While it’s unclear how many EV charging stations are up and operational on the Peninsula alone, Papadogonas of ChargePoint says there are more than 2,000 stations across the Bay Area, and that the year-over-year growth rate is around 70 percent.
Some are public stations, such as the one on California Avenue. Others are technically private, like the ones sponsored by local tech companies to attract and retain employees. And there are countless other charging options at private residences — as some people open up their home station to the general EV public by listing their address on sites like Recargo‘s Plugshare.com.
Many of these stations are free to use. But even if you’re getting charged to charge, the cost is usually nominal compared with filling up a gas tank: A recent report from the Santa Clara County Department of Planning and Development estimates that charging a purely electric vehicle enough for a 100-mile trip would cost $3.74, compared with $13.36 for the same trip made by a gas-fueled compact sedan.

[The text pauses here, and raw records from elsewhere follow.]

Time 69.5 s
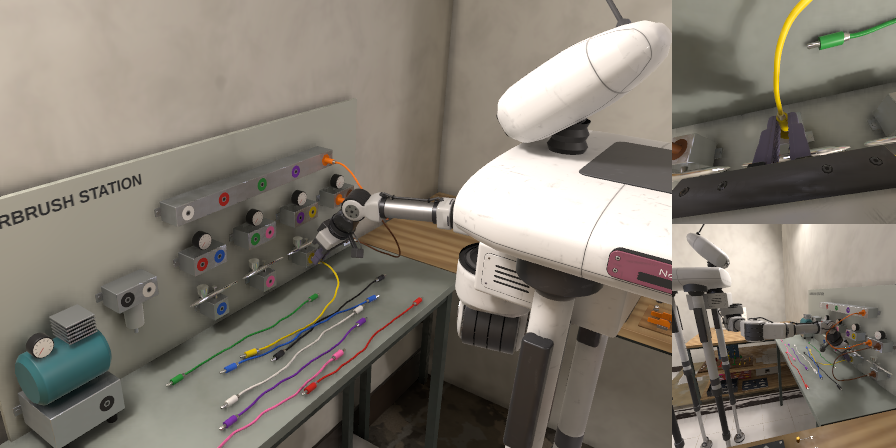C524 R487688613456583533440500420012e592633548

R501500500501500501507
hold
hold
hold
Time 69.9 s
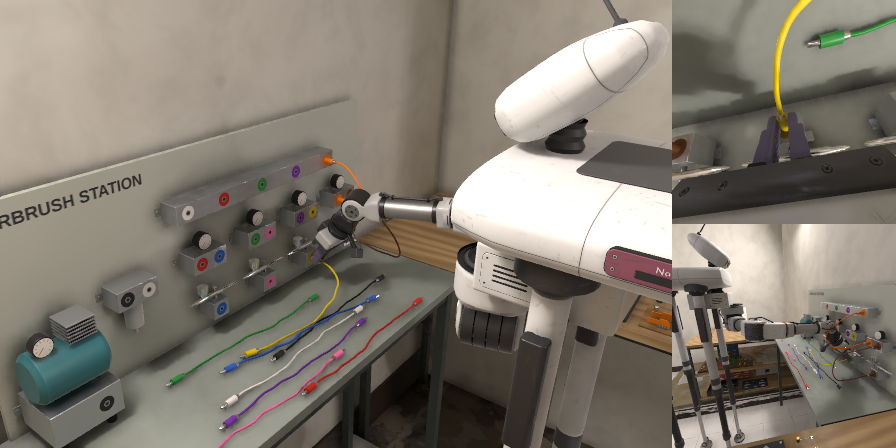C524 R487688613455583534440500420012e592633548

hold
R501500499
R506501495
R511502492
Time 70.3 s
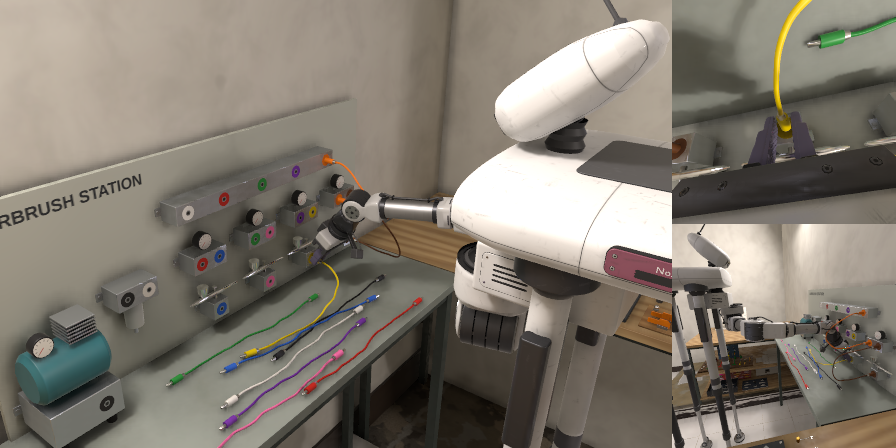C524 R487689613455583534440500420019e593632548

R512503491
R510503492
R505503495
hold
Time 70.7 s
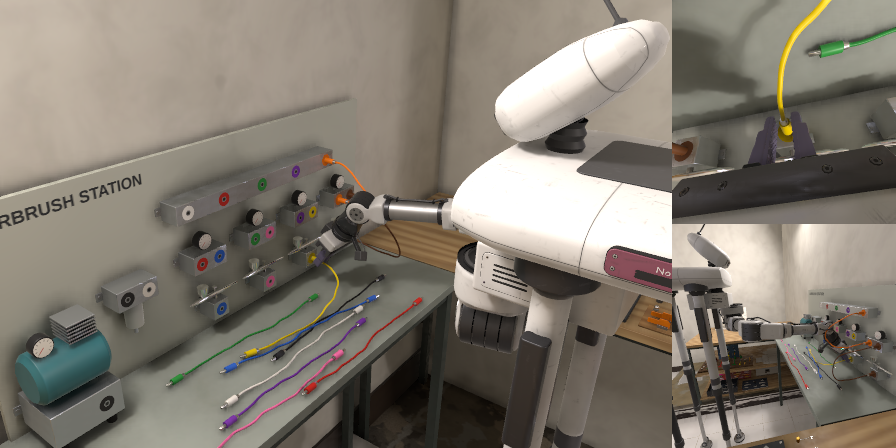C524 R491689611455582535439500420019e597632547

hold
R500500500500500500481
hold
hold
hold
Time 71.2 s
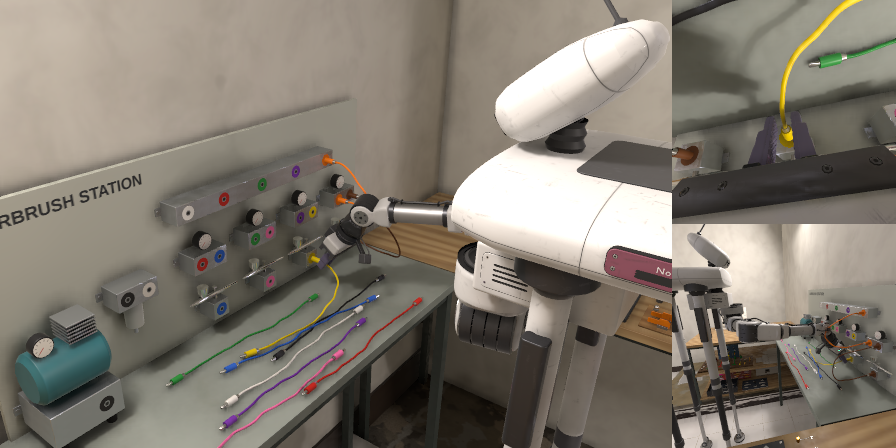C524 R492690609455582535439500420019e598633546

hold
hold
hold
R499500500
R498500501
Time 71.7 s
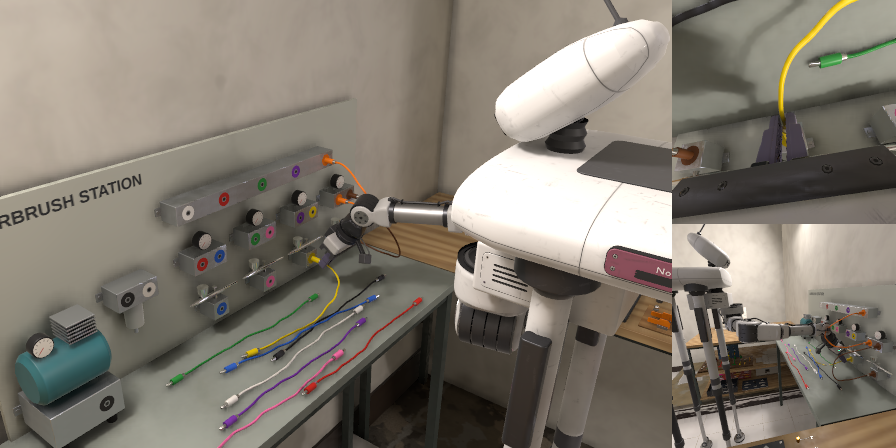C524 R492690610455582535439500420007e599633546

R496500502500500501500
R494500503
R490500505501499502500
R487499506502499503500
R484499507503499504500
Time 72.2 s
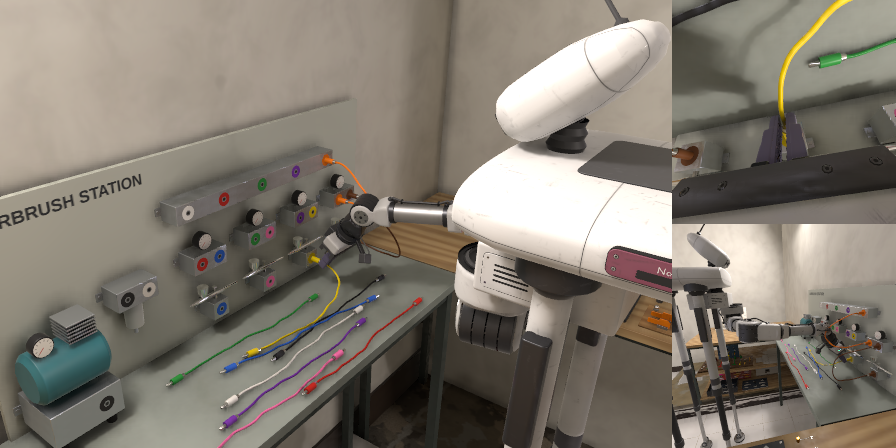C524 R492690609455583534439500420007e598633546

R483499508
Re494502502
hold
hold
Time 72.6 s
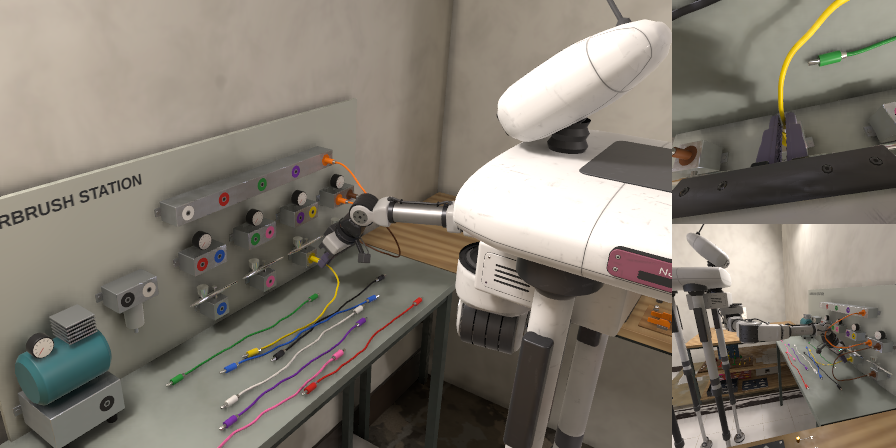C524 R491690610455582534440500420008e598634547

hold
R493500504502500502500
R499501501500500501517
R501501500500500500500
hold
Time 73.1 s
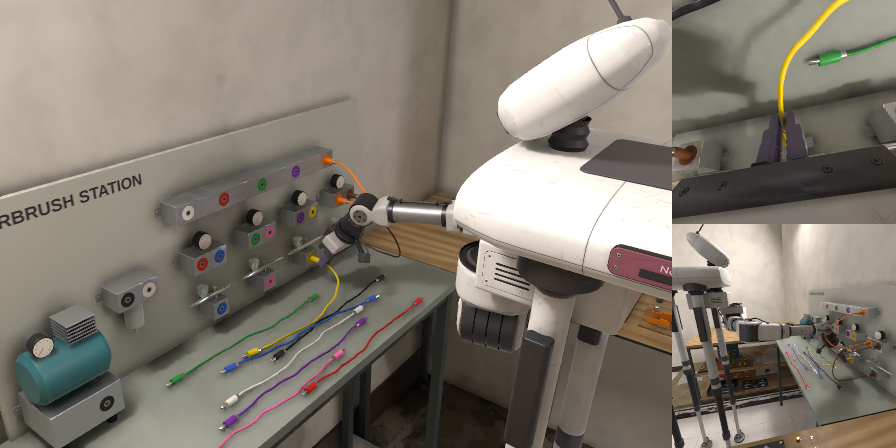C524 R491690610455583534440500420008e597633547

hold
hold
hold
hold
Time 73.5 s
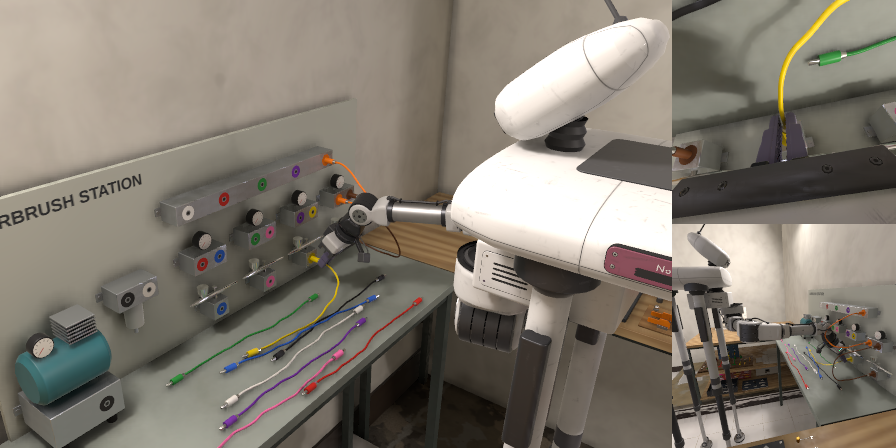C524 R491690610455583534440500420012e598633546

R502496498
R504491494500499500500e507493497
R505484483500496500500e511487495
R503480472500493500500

So it’s often not the cost, but the time it takes to charge, that lends itself to potentially impolite behavior. Charging stations consist of Level 1 chargers (110- to 120-volt outlets comparable to basic home outlets), slightly more powerful Level 2 chargers or Level 3 fast chargers.
Depending on the vehicle’s range and the type of charger the owner plugs into, charging up an EV can take as little as 15 minutes or as long as several hours, which means it can be hard to know when it’s okay to unplug someone else and when it’s not.
Issues like these have spurred EV bloggers to post etiquette tips online. Brad Berman, a writer and researcher at Recargo-owned Plugincars.com, offered some tips this past summer in a comprehensive post, including: “Charge only when necessary,” “Don’t unplug plug-in hybrids,” and “No nasty notes.”
But Marc Geller, a writer and advocate alongside Berman at Plugincars.com who focuses mostly on policy around EVs, dismisses the notion that some display poor etiquette at charging stations. He says he’s never encountered any overtly bad behavior.
Still, Geller carries with him a green laminated sign that displays his full phone number underneath text that reads: “Okay to Unplug.” He leaves this sign on the dashboard in his car when it is, in fact, okay to unplug.
Others have no qualms in being the “unplugger” themselves. Robert Olson, an Oakland resident who drives a relatively rare Honda Fit EV, says before he unplugs a stranger’s car he usually looks to see if there are hybrids he could unplug first, or the cars are fully charged.
“Most people don’t mind if you unplug a full vehicle, because they understand that charging stations are limited,” Olson says.
Plus, EV owners have one option that gas guzzlers don’t: They can charge up at home, which the majority of them do.
Recargo, along with PlugInsights, just released survey results that show the overwhelming majority of EV charging (more than 80 percent) takes place at home, with only 10 percent of EV drivers using public charging on a monthly basis. Tesla Model S drivers are especially likely to charge at home, the data show.
In Palo Alto, an ordinance was passed in September requiring every new single-family home to come pre-built for electric vehicle chargers.
But the PlugInsights report also notes that as availability of Level 3 fast chargers in public places expands, the amount of public charging is expected grow, too.
Assuming public charging does grow, EV drivers and non-EV drivers alike might want to keep in mind a common adage: Mind your manners.